Single by Tiësto featuring BT

from the album Elements of Life
- Released: July 2007
- Recorded: 2007
- Genre: Progressive trance
- Length: 3:27 (Radio Edit)
- Label: Magik Muzik; Black Hole; Ultra;
- Songwriters: Brian Transeau; Tijs Verwest;
- Producers: BT; Tiësto; DJ Waakop Reijers;

Tiësto singles chronology
| "In the Dark" (2007) | "Break My Fall" (2007) | "Ride" (2008) |

BT singles chronology
| "Love Comes Again" (2004) | "Break My Fall" (2007) | "The Rose of Jericho" (2009) |

= Break My Fall =

2007 single song by Tiësto featuring BT

"Break My Fall" is a single track by Tiësto with vocals from BT released in July 2007. This song is off the album Elements of Life.

==Music video==
The music video for the song features BT.
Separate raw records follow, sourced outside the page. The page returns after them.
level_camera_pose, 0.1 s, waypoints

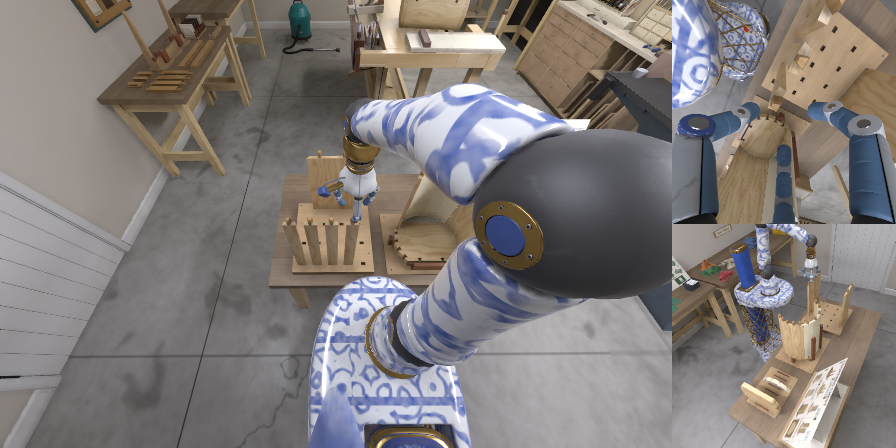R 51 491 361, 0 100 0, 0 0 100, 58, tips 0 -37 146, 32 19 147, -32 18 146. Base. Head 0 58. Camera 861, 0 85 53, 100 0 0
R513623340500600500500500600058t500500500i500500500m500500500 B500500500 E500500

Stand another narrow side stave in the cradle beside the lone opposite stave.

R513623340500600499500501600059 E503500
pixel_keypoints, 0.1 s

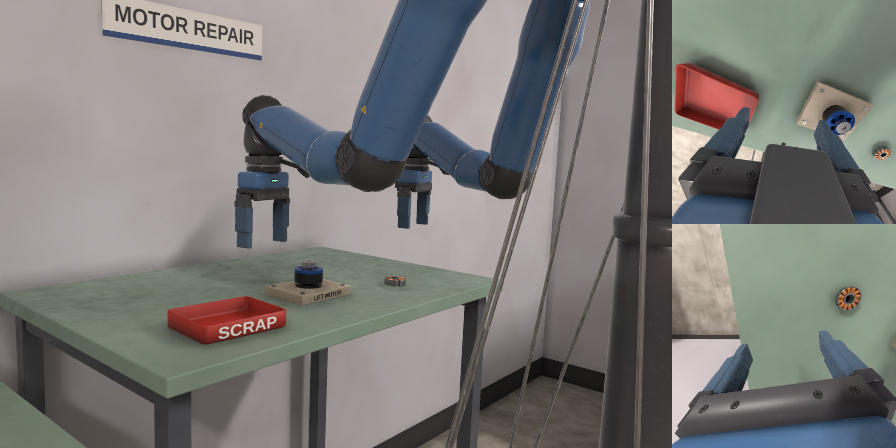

==Formats and track listings==

12" vinyl single (Magik Muzik/July 2007/Netherlands)
| No. | Title | Length |
|---|---|---|
| 1. | "Break My Fall (Richard Durand Remix)" | 7:39 |
| 2. | "Break My Fall (Jerry Ropero vs. NBG Afterhours Mix)" | 8:37 |

12" vinyl single (S2 Records/July 2007/Switzerland)
| No. | Title | Length |
|---|---|---|
| 1. | "Break My Fall (Airbase Remix)" | 8:25 |
| 2. | "Break My Fall (Richard Durand Remix)" | 7:39 |
| 3. | "Break My Fall (Jerry Ropero vs NBG Afterhours Remix)" | 8:37 |
| 4. | "Break My Fall (Adam Kay + Pettigrew + Soha Remix)" | 7:54 |

Compact disc/digital download (Ultra/August 14, 2007/United States of America)
| No. | Title | Length |
|---|---|---|
| 1. | "Break My Fall (Radio Edit)" | 3:27 |
| 2. | "Break My Fall (Airbase Remix)" | 8:26 |
| 3. | "Break My Fall (Adam Kay + Pettigrew + Soha Remix)" | 7:56 |
| 4. | "Break My Fall (Richard Durand Remix)" | 7:39 |
| 5. | "Break My Fall (Jerry Ropero vs. NBG Afterhouse Remix)" | 8:38 |

==Release history==

| Region | Date |
|---|---|
| Netherlands | July 2007 |
| United States | August 14, 2007 |

==Charts==

| Chart (2007) | Peak position |
|---|---|
| Belgium (Ultratip Bubbling Under Flanders) | 9 |
| Finland (Suomen virallinen lista) | 7 |
| Latvia Singles Chart^{[citation needed]} | 13 |
| Netherlands (Dutch Top 40) | 13 |
| Netherlands (Single Top 100) | 13 |

==Lyrics==
- The title for the song is mentioned on the lyrics of "Shame" by BT from his album Movement in Still Life.
- "Dynamic symmetry combine" is from one of the verses. "Dynamic Symmetry" is the name of a track on BT's 2006 album This Binary Universe.